The shop also has the same amount of space that it did before, but Bryco now does more with that space. A new layout, organized around a leaner workflow, freed up enough space for the shop to add four new machines.
Even better, there is still space left over for even more machines, he says. The shop is more ready for additional growth than it has been in a long time.
Mr. Bettinardi says floorspace was the issue that drove this shop to commit to lean. The shop had grown the way almost any job shop grows—by adding machines and workstations as needed, and sticking them wherever space allows. Over the years, this led to a muddled layout that wasted space and wasted employees’ time in ways that never even became fully apparent to the shop until the lean process was in place.

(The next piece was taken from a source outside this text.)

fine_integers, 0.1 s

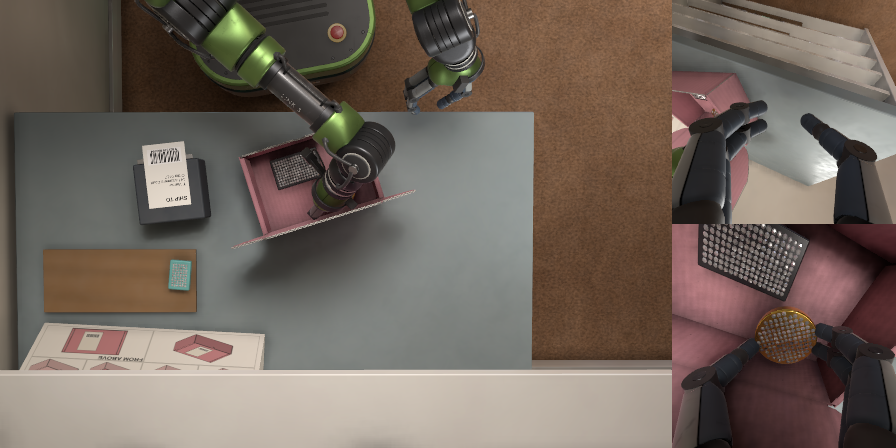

The move to this new layout happened at the end of 2007. Similar machines were moved together, related workstations were moved together, and material stocks were moved closer to the machines they fed.
“A bargain,” Mr. Bettinardi says.
The savings from having a more logical layout went beyond what the company could have predicted, because it never realized the extent to which the old layout wasted effort and time.
Does this matter? It might seem as though the move would not make all that much difference because the walk across the shop is not all that long. However, whom an employee talks to depends on where that employee is stationed.
The Toolbox Transition
By January, the commitment to lean manufacturing was fully implemented. It involved more than just the move. It also involved changes in the way shop personnel thought about various steps in their daily work. In fact, perhaps the most dramatic change did not involve equipment relocation at all. As part of the commitment to achieving a less wasteful process, the shop concluded that individual toolboxes had to go.
The eight carts belong to the shop instead of to any employee. Two versions of the carts correspond to the Swiss-type side of the shop and the turn-mill side of the shop. Employees carefully designed these carts, equipping them with standardized sets of all of the tools they determined to be essential, and using foam pockets in the drawers to establish a standard place for every tool. These standardized cart designs were one of the most important engineering achievements on the shop’s journey to lean.
Dennis Gilhooley Jr. is Bryco’s vice president. He says he handled machinists’ concerns in this way: Anyone who wanted to keep his toolbox was free to do so. The condition was that the toolbox reside in his office. Mr. Gilhooley wanted to know if a machinist had to go to his toolbox for some tool that could not otherwise be obtained, so that this tool could be added to the standard carts.
Still, every process improvement also reveals the way that improvement should have been done. In retrospect, Bryco discovered that the setup carts should have been color-coded. In the future, they probably will be. Time is still sometimes lost on the confusion about which tool goes to which cart, and coloring each tool to match a specific, individual cart would easily solve this problem.
Not all of the shop’s setup time delays came from the toolboxes, however. Even more of the setup delay had to do with extreme setup changeovers. This was particularly true on the turn-mill machines.
However, the turn-mill machines (from Eurotech) can accommodate a much larger variety of workpieces. Here, switching from one part number to another can involve time-consuming changes to both the cutters and the workholding.
Bryco identified 13 distinct part families among its recurring turn-mill parts. Mr. Gilhooley says the most efficient solution would have been to give each part family its own machine—if only the shop had 13 of these machines. Instead, the shop has eight, and at least one of these has to be kept free for short-run, unexpected jobs. Therefore, most of the machines were assigned multiple part families. Machine number six, for example, is now dedicated to part families “6A” and “6B”—two unrelated and dissimilar groups of parts.
However, those long setups are no longer commonplace, and that is key. Most setups now involve only minor adjustments to shift from one part to a related part, and the shop can schedule jobs so that work remains “in the family” in this way for as long as possible. Long setups may not have been eliminated, but the more organized process dramatically reduces how many long setups the shop has to bear.
An example relates to the cost of cutting tools. On one part family in particular, cutting tool price increases began to affect the economics of the part, and the shop did not want to have to pass along the increase. The shop therefore began to experiment with how to control the tooling cost. Having a single, fixed machine running a single, fixed process provided an excellent test bed for experimentation—something the shop rarely had before. The shop was free to play with the relatively few variables that still remained, adjusting the speed, feed rate, depth of cut, tool entry and clamping. None of these changes significantly improved the cost of the part. However, changing the brand of coolant finally did it.
“It was the last thing we tried,” Mr. Gilhooley says. Without lean manufacturing, they never would have tried it.